Dies ist kaum sechs Monate her und nun verscherbelt er alles, was nicht niet- und nagelfest ist, um seiner Femilie Essen auf den Tisch zu bringen.

Vielleicht hätte er dann besser nur ein harmloses Auto für sich gehabt, während seine Frau die günstigen Taxis nutzt? Da ich ein Fahrrad suche, dachte ich mir, ich frage ihn, ob er noch welche hat und sie verkauft. Seine Antwort:

Ja, ich verkaufe eines. Es ist ein Scott Foil 10. Es hat elektrische Ultegra-Schaltung und Profile Design Reifen. Es ist von 2017, kaum genutzt. Ich habe 7.000 Dollar bezahlt und biete es für 3.300 Dollar an.

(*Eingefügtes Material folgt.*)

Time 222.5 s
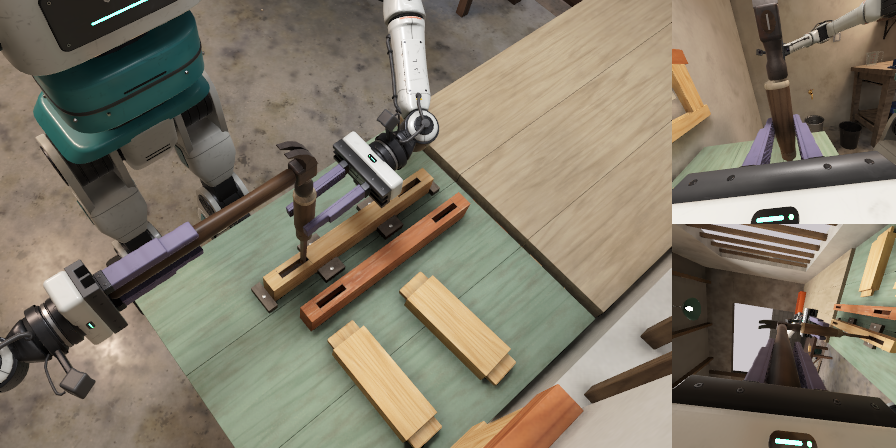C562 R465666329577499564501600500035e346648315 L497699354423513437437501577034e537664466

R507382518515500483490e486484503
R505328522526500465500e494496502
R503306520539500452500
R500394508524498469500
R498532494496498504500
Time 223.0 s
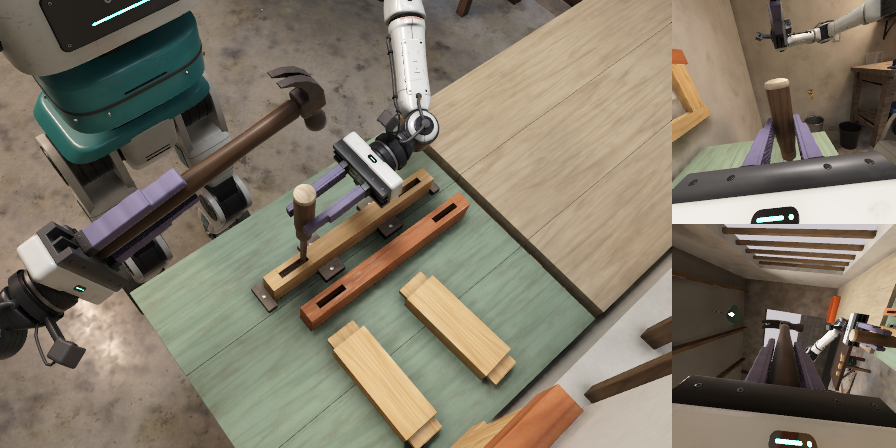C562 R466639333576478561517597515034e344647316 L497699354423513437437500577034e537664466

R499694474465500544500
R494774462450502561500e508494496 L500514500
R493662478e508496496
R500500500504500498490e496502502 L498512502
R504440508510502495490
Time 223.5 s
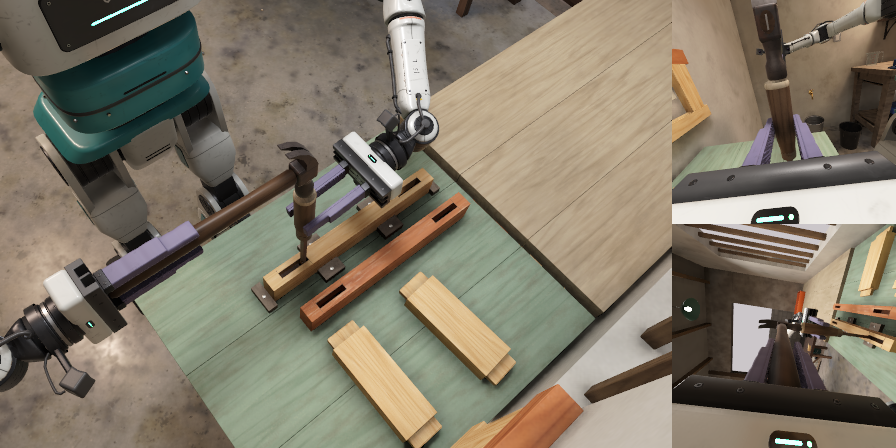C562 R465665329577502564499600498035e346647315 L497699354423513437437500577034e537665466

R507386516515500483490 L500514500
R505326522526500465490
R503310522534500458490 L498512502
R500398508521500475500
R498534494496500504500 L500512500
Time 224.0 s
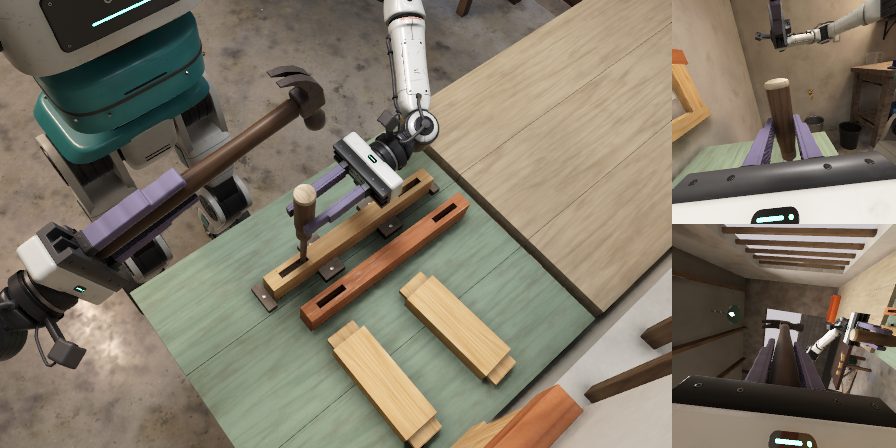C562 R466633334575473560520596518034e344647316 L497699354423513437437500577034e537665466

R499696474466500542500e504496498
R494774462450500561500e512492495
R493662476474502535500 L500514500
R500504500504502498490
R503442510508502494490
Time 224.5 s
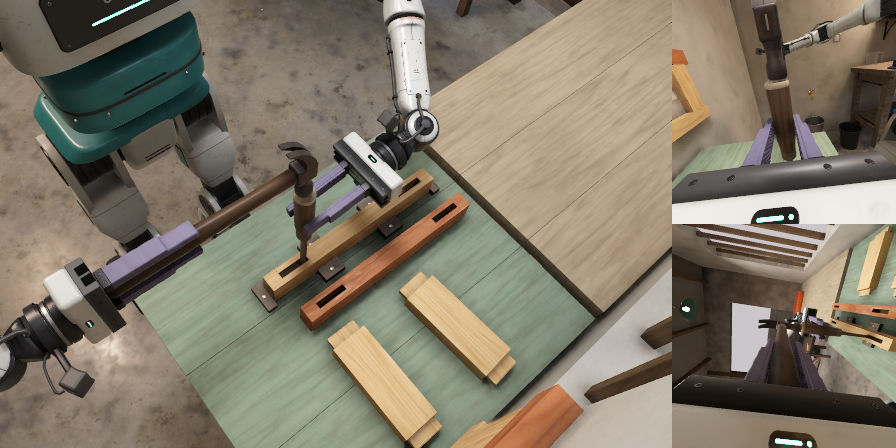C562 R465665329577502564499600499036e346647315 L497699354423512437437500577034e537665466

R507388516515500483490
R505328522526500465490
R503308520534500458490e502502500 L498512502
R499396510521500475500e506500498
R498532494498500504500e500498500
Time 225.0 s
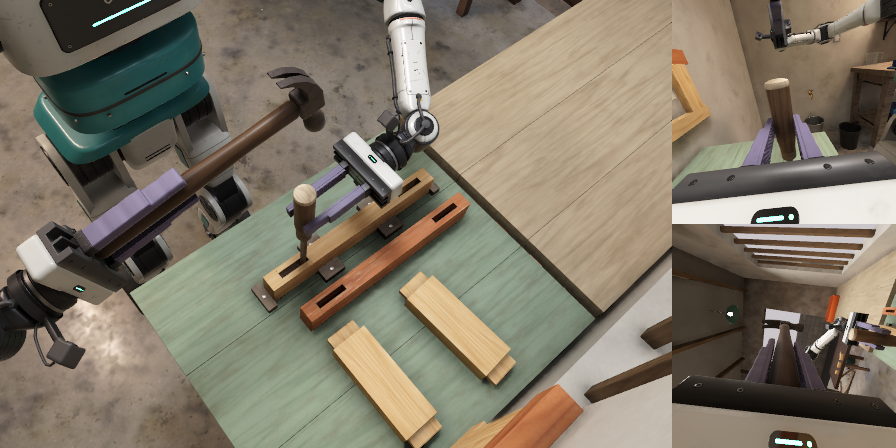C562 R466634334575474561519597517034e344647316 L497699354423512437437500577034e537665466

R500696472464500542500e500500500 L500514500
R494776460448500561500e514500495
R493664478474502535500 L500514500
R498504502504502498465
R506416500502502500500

Was zum Teufel soll ich mit einem Fahrrad, auf dem sich kein Tour de France Sieger unwohl fühlen würde? Wofür brauche ich, dessen Jahresrekord bei 6.500 Kilometern liegt, ein Rennrad für einen mittleren fünfstelligen Betrag mit elektrischer Schaltung, als würde ich Rennen fahren, bei denen es auf Zehntel ankommt? Und dann natürlich „kaum genutzt“.

 

Der Venezoelaner hat gemacht, was zu viele machen, sobald sie einmal ein gutes Einkommen haben. Er ist davon ausgegangen, dass es immer so weiter geht, hat keinerlei Rücklagen gebildet, das Geld mit beiden Händen rausgeworfen und dabei Dinge gekauft, die er nicht braucht. Er hat wachsenden Einnahmen rapide wachsende Ausgaben gegenübergestellt und dabei wohl vor allem Dinge gekauft, um anderen damit zu imponieren. Dinge, die er sich dabei noch nicht einmal leisten konnte.

Denn auch wenn das heute dem Zeitgeist widersprechen mag: Das einzige, das man sich seriöserweise finanzieren sollte, ist etwas, das Einnahmen erzeugt. Also eine vermietete Immobilie. Wer sich seinen 2 Meter Fernseher oder sein Auto nicht in bar leisten kann, der sollte sparen, statt es auf Pump zu kaufen. Oder, noch besser, sich mit etwas einfacherem, billigeren zufrieden geben.